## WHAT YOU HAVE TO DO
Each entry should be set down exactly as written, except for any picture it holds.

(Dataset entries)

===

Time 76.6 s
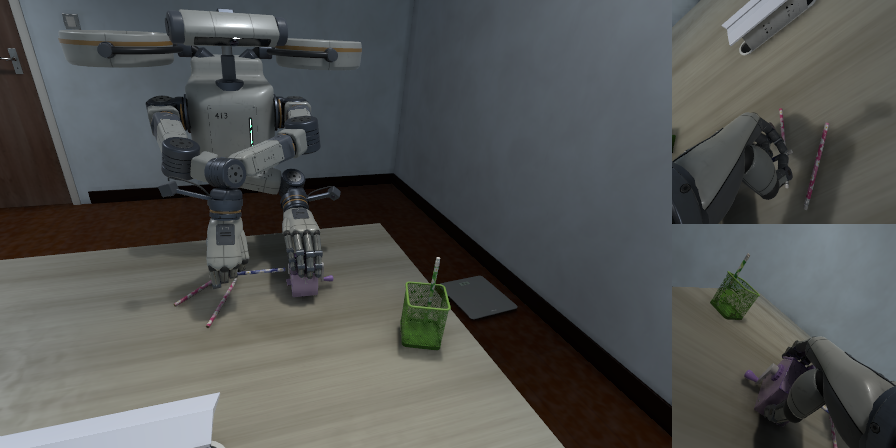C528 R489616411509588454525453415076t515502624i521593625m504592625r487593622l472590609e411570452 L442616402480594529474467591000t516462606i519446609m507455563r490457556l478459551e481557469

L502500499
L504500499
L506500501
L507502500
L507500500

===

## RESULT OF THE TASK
Time 76.6 s
C528 R489616411509588454525453415076t515502624i521593625m504592625r487593622l472590609e411570452 L442616402480594529474467591000t516462606i519446609m507455563r490457556l478459551e481557469

L502500499
L504500499
L506500501
L507502500
L507500500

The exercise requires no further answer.